The below info comes from Gunther Mayer to reproduce the issue.
"
used a Seagate ST3500841NS 3.AE for my test; probably other seagate drives are also capable of creating media errors with the new hdparm-8.1: - compile hdparm-8.1 - hdparm -- yes-i-know-what-i-am-doing --make-bad-sector 60000 /dev/sdb
Unfortunately this does not succeed for nvidia sata controller (timeouts
et al.), but it worked fine on AHCI machine (e.g. FSC R640).
When I insert this newly created defective disk in Ultra 20, it reboots within seconds after issueing "dd if=/dev/sdb of=/dev/null". "

Signed-off-by: [EMAIL PROTECTED]

---
drivers/ata/sata_nv.c | 5 +++--
 1 file changed, 3 insertions(+), 2 deletions(-)

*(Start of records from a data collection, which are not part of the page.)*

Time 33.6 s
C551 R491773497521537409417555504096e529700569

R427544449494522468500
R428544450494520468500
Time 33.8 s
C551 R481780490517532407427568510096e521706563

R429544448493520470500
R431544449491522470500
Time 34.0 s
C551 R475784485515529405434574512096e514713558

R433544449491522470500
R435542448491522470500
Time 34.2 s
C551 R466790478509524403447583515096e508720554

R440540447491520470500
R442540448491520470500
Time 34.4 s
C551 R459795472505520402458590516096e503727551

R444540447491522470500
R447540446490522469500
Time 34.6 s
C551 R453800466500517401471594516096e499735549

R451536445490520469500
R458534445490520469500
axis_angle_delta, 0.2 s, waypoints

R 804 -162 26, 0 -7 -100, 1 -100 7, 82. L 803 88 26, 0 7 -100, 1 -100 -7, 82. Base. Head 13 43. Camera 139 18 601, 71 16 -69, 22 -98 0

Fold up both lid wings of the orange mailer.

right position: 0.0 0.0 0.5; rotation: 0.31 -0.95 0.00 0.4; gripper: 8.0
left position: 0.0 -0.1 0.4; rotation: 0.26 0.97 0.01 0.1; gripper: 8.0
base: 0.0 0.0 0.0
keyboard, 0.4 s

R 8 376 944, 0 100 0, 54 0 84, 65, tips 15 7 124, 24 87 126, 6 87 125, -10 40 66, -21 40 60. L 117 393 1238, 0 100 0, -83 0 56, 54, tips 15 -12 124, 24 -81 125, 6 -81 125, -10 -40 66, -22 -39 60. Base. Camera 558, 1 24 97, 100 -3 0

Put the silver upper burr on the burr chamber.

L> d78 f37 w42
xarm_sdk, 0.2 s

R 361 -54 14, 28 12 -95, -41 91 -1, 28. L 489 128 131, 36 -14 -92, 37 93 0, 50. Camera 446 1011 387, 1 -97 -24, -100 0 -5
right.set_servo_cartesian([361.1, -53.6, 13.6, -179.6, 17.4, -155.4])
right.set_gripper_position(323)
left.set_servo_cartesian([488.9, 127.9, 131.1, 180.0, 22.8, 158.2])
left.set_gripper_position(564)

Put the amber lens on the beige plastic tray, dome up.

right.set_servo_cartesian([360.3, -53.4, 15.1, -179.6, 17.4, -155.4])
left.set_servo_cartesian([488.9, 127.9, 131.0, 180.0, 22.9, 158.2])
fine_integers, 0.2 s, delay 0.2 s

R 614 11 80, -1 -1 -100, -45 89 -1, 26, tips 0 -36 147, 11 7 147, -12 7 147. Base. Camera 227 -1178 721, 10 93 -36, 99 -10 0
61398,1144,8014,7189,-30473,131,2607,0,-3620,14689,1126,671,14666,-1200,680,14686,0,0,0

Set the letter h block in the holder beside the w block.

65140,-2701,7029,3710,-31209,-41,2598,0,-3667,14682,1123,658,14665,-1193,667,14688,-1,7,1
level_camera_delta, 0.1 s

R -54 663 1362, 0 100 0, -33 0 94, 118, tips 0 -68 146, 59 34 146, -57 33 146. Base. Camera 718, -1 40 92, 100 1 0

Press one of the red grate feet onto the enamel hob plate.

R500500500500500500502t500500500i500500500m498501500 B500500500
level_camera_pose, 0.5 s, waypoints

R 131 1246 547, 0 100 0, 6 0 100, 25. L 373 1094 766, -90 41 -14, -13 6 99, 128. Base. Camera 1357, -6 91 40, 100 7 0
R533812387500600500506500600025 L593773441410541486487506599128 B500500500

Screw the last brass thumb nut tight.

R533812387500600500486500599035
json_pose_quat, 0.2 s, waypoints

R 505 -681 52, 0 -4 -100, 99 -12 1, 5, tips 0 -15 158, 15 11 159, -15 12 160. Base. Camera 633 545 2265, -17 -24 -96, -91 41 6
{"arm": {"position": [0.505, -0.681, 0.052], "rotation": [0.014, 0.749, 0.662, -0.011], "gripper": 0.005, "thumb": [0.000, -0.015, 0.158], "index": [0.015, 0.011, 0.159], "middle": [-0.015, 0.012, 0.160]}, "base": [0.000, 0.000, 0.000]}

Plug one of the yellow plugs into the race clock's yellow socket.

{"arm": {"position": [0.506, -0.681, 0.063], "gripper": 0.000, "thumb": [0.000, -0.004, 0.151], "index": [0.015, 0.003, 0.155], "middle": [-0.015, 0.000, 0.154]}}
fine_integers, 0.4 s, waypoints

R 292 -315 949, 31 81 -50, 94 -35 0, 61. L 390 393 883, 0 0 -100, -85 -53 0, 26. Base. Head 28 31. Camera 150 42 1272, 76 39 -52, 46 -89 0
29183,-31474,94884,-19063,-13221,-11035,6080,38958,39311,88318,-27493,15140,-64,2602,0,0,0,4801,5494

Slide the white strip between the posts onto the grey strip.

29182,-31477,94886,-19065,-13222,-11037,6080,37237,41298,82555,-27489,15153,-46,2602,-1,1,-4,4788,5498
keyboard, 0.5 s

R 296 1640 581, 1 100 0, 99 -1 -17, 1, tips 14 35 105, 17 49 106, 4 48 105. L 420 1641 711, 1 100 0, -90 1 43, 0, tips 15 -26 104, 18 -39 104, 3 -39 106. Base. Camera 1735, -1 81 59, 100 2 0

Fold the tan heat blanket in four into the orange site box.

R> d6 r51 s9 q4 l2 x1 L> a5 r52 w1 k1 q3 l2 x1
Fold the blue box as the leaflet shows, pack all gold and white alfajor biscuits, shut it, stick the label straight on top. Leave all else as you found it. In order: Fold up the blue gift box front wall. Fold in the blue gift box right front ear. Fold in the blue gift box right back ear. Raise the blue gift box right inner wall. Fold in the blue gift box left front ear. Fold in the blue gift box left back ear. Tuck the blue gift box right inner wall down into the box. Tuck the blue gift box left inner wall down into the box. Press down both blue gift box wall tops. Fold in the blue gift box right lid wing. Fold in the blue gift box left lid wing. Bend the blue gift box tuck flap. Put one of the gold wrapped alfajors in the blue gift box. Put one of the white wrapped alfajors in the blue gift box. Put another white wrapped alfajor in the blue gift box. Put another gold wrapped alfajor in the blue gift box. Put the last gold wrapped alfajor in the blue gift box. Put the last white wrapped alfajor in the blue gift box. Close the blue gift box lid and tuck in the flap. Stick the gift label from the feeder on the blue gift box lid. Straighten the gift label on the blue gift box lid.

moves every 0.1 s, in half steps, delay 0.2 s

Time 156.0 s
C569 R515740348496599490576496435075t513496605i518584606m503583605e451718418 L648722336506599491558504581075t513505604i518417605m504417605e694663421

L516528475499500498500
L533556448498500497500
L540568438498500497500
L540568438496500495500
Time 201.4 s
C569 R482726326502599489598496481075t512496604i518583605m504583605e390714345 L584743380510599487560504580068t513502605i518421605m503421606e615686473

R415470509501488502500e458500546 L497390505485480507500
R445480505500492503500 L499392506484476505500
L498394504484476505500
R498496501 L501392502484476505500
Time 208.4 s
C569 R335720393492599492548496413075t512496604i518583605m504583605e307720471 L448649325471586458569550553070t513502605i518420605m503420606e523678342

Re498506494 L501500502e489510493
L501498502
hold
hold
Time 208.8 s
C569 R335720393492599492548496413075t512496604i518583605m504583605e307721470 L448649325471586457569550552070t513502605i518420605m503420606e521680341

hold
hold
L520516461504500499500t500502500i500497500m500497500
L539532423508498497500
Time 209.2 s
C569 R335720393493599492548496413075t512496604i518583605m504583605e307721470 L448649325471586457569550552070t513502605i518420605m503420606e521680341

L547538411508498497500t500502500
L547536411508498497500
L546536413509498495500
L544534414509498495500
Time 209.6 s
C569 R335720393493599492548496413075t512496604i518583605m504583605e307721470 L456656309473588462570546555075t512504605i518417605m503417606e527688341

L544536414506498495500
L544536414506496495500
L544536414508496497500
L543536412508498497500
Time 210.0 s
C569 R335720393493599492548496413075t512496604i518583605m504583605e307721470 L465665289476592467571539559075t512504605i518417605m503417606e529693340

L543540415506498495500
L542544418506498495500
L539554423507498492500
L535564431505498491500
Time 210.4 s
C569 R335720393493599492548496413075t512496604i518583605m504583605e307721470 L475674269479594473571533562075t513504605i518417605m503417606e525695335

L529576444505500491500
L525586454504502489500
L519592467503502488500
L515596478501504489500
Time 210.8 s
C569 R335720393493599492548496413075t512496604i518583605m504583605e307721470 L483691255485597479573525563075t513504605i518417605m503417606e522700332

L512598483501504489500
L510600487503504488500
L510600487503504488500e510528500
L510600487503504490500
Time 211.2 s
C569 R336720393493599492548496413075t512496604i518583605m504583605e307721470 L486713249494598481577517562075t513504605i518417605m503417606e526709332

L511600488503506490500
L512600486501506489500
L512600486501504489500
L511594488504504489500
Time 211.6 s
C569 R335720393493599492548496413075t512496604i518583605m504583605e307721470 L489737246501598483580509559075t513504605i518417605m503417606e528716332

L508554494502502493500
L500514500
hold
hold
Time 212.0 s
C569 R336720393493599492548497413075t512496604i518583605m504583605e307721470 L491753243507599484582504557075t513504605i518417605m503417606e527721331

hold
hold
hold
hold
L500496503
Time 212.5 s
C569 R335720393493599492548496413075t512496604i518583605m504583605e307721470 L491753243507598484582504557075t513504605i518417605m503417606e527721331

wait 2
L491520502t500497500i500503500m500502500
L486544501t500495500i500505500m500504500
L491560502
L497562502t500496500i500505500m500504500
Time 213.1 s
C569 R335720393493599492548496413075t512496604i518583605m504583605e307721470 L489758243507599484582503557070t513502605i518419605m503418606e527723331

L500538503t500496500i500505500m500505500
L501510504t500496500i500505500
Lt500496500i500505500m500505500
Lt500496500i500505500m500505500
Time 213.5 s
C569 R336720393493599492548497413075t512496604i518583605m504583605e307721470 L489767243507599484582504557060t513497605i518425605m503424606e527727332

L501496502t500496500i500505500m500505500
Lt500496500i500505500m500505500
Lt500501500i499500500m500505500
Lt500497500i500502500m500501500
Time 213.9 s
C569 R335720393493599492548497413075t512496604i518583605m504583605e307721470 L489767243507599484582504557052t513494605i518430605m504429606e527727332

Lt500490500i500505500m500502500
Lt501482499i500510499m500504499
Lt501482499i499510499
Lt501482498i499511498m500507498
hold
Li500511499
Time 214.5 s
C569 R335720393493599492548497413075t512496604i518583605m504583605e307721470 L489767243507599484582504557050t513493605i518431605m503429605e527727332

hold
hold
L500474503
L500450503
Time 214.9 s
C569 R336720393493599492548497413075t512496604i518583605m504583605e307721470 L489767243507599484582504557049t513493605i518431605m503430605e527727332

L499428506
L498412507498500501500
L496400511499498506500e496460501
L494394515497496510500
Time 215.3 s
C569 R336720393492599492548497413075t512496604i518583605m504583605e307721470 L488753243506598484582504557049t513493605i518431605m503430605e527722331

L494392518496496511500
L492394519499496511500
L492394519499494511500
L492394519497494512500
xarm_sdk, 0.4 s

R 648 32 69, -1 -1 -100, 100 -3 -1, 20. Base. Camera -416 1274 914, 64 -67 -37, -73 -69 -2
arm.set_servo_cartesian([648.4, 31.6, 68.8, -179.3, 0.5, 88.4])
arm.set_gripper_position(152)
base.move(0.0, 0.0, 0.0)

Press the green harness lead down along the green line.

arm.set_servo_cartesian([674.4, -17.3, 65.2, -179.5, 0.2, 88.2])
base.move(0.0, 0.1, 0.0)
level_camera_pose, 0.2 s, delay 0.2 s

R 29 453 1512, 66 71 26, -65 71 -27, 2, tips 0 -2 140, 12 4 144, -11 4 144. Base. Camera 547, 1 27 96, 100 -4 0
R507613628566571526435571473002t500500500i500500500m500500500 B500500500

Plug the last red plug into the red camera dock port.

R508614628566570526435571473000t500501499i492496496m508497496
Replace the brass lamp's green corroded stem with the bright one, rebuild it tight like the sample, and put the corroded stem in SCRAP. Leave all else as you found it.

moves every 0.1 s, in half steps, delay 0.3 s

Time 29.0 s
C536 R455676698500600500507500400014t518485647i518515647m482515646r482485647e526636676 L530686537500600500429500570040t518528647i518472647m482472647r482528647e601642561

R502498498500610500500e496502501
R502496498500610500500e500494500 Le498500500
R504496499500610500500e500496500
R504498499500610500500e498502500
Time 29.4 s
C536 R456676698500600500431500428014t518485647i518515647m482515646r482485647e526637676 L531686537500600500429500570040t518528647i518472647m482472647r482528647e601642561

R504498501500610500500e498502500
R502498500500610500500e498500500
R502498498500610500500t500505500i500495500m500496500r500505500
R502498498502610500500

diff --git a/drivers/ata/sata_nv.c b/drivers/ata/sata_nv.c
index ed5473b..e824260 100644
--- a/drivers/ata/sata_nv.c
+++ b/drivers/ata/sata_nv.c
@@ -837,9 +837,10 @@ static void nv_adma_tf_read(struct ata_port *ap,
struct ata_taskfile *tf)
        all shortly be aborted anyway. We assume that NCQ commands
are not
        issued via passthrough, which is the only way that switching
into
        ADMA mode could abort outstanding commands. */
-    nv_adma_register_mode(ap);
+    struct nv_adma_port_priv *pp = ap->private_data;
- ata_tf_read(ap, tf);
+    if (pp->flags & NV_ADMA_PORT_REGISTER_MODE)
+        ata_tf_read(ap, tf);
 }
static unsigned int nv_adma_tf_to_cpb(struct ata_taskfile *tf, __le16
*cpb)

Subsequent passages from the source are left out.